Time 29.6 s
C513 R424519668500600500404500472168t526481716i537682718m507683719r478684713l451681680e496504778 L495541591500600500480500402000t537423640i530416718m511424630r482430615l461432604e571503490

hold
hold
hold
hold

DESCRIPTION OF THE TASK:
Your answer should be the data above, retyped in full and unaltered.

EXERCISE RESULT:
Time 29.6 s
C513 R424519668500600500404500472168t526481716i537682718m507683719r478684713l451681680e496504778 L495541591500600500480500402000t537423640i530416718m511424630r482430615l461432604e571503490

hold
hold
hold
hold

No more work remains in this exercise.